Servlets vs mod_perl

I’ve been looking at the Java servlets stuff for a couple of days now and it’s clear that it bears a remarkable similarity to mod_perl.

  • In mod_perl, you define handler() which gets passed a $r object to deal with the request and send a response. Servlets make things a little more explicit. You make doGet() or doPost() methods, which get passed separate request and response. But they’re basically equivalent to $r.

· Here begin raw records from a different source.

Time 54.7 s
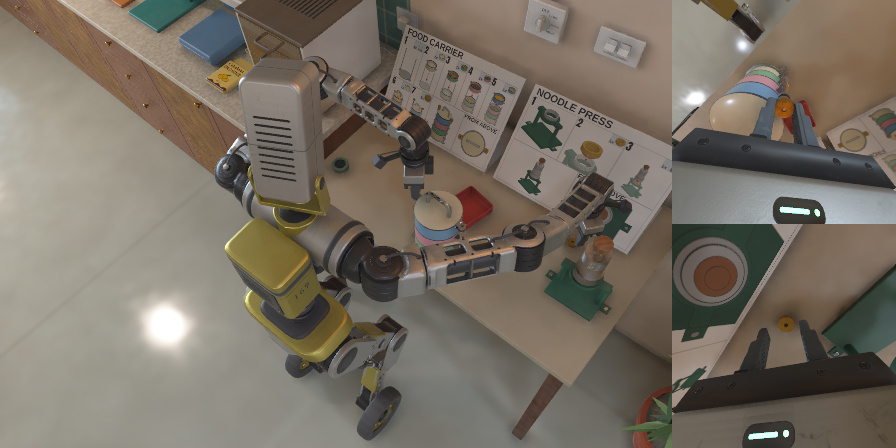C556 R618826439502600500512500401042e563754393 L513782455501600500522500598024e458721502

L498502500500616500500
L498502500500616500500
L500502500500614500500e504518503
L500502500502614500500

  • mod_perl and servlets both have filters, but they work in slightly different ways. servlets are much more explicit; you have to forward the call on to the next servlet when you’re done. mod_perl handles things nearly implicitly (with help from Apache::Filter).
  • mod_perl is exposing the apache httpd API so you get access to different request phases. servlets run in a completely different environment, so that just isn’t applicable to them.
  • Whats also incredibly similiar to both pieces of software is that most people think that they’re far too low level and have come up with higher level “frameworks” on top. The standard one for Java appears to be JSP, which on close inspection bear a marked similiarity to HTML::Mason. As with mod_perl though, no one framework covers everybody’s needs, so there are lots of similiar, competing ones.
  • One thing that’s markedly different between the two is deployment and configuration. Most mod_perl deployments tend towards the messy, unless the application is packaged up like a CPAN module. But configuration is always manually done. Servlets come with a nicely defined “deployment descriptor” (aka “config file”—they love big words in the Java world). In addition, there’s a standardised directory layout and packaging format making it easy to deploy your application. In theory. I haven’t actually got as far as deploying an application in a production environment yet, but it looks reasonable to me.